The White Rose Debate...And the Need for Extraordinary Resistance

Revolution #026, December 12, 2005, posted at revcom.us

The struggle to defend the Hampton Seven spread widely and quickly through the internet, generating support and debate. I want to call attention to, and comment, a particularly important exchange on the site Inside Higher Ed.

First, the exchange:

The White Rose Society

The Hampton University administration should read about the White Rose Society. This small group of students distributed fliers calling for people of Germany to oppose their fascist leaders. They did this during the World War II. They knew the risks and were eventually caught and executed for excercising their God-given right to free speech.The Hampton administration seeks to expell students for similar activity. This is the academic version of execution. Pretty draconian.

Robert Anderson, at 10:28 am EST on December 1, 2005

The White Rose

While I applaud Mr. Anderson's knowledge of the White Rose and while I am sympathetic to the students at Hampton, the comparison to the White Rose is simply not accurate. Hans and Sophie Scholl, two of the founding members of the White Rose, did not live in a free society and did not have a right to free speech. (Whether free speech is God-given is another debate). Violating the laws of a government (or tyrrany) which carry a death sentence in a closed society is different from being expelled from school in a free society. These Hampton students have a recourse and the voices of thousands (mine included) to advocate for them.

Prof. Timothy Scholl, Program Director for General Education at Brooks Institute, at 11:50 am EST on December 2, 2005

*****

This exchange concentrates a broader debate in society, especially among those who oppose the Bush regime. In brief, is it correct to compare the trends and dynamics of today to what went down in Germany between 1933 and 1945? What Professor Scholl misses in his reply is that no one is talking about the early years of Hitler's ascension to power. The White Rose students were executed, as Robert Anderson points out in his letter, during World War II, and pretty far into it at that.

There was a whole dynamic, however, that went down in German society in the years preceding the execution of the White Rose students. Step by step and leap by leap, rights were stripped and new norms were put into effect, in what proved to be an inexorable dynamic.

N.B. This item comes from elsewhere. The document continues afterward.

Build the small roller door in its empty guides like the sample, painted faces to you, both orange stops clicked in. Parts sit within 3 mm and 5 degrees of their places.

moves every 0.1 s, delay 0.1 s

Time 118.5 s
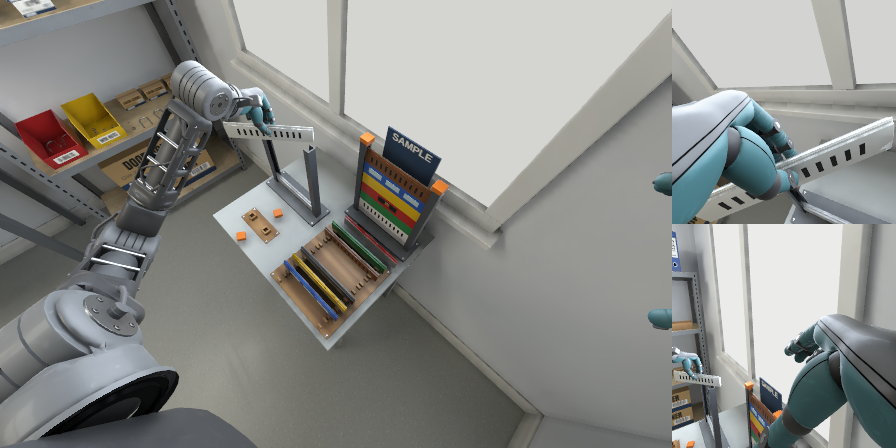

Very few, if any, predicted in February 1933 that things would go as far as they did; and many kept denying the dynamic for a very long time after the danger was apparent. And then it became too late to do anything.

Had someone told you five years ago, Mr. Scholl, that students would be threatened with expulsion for daring to pass out "unauthorized" leaflets; or arrested for doing street theater in campus common area for depicting torture carried out by the U.S. government, as they were at Hunter College; or forced to wear an ankle bracelet connected to the LAPD for simply participating in a protest, as Geovany Serrano has been in Los Angeles; or any other of dozens of similar outrages detailed on the site of the organizers of the November 2 protests (worldcantwait.org)--would you have found it unreasonable to say that the U.S. was heading in a fascist direction? Would you have found it wrong to invoke the comparison to the White Rose in pointing to what was at stake, and to where things were heading, if people did not resist? Yet today, through steps, people have been inured to the extreme character of what Vice-President Cheney has labelled the "new normalcy", and some go to great pains to correct anyone who dares invoke the analogy which irresistibly suggests itself: Nazi Germany.

The danger is real. The need for resistance-- extraordinary resistance--urgent. As the Call for the November 2nd protest--that the Hampton students are facing disciplinary charges for distributing--says: "That which you will not resist and mobilize to stop, you will learn--or be forced--to accept."